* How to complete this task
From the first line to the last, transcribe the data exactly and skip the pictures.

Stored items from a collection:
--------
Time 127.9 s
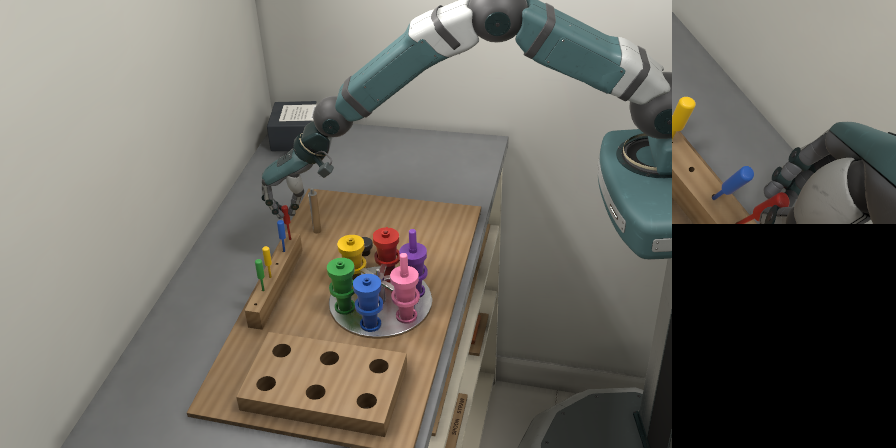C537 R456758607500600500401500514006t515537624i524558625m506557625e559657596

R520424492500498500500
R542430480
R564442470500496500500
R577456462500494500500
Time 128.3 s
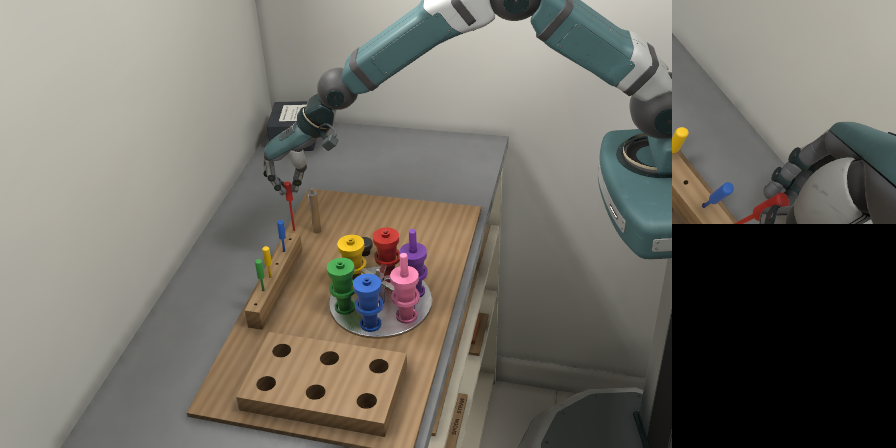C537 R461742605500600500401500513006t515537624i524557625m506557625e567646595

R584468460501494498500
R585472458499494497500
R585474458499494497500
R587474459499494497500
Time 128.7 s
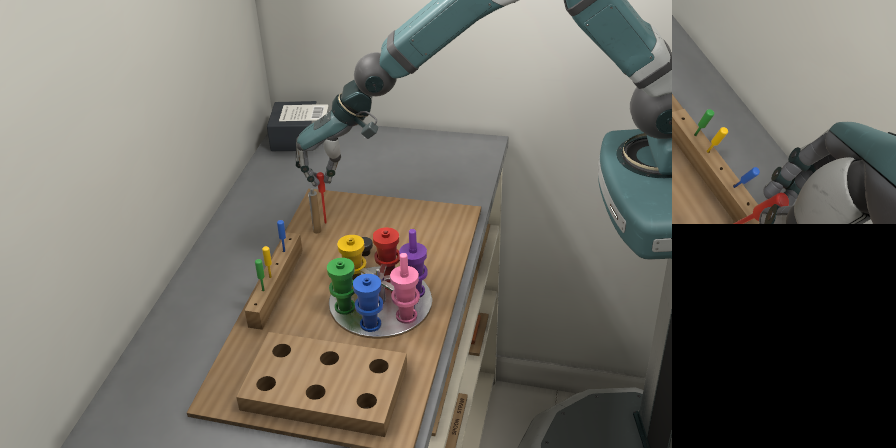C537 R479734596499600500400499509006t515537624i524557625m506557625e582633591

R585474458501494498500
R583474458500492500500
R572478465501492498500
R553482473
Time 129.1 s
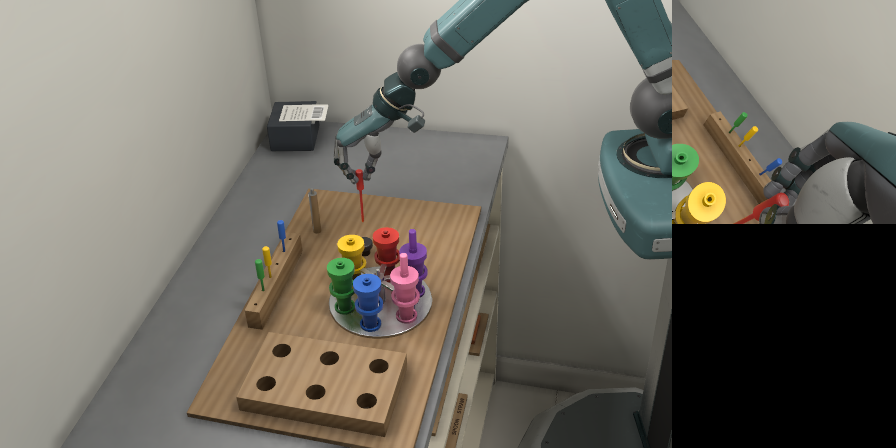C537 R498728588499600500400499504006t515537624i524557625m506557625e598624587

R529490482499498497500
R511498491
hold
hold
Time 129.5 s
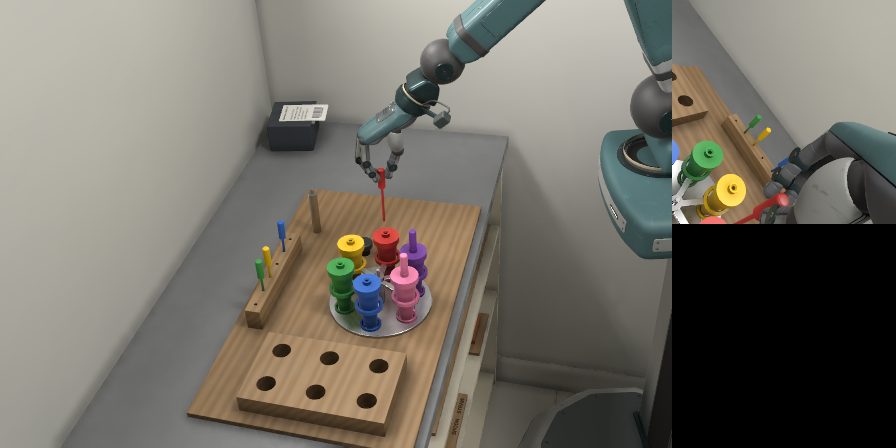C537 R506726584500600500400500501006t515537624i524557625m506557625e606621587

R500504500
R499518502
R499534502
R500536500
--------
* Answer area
Time 127.9 s
C537 R456758607500600500401500514006t515537624i524558625m506557625e559657596

R520424492500498500500
R542430480
R564442470500496500500
R577456462500494500500
Time 128.3 s
C537 R461742605500600500401500513006t515537624i524557625m506557625e567646595

R584468460501494498500
R585472458499494497500
R585474458499494497500
R587474459499494497500
Time 128.7 s
C537 R479734596499600500400499509006t515537624i524557625m506557625e582633591

R585474458501494498500
R583474458500492500500
R572478465501492498500
R553482473
Time 129.1 s
C537 R498728588499600500400499504006t515537624i524557625m506557625e598624587

R529490482499498497500
R511498491
hold
hold
Time 129.5 s
C537 R506726584500600500400500501006t515537624i524557625m506557625e606621587

R500504500
R499518502
R499534502
R500536500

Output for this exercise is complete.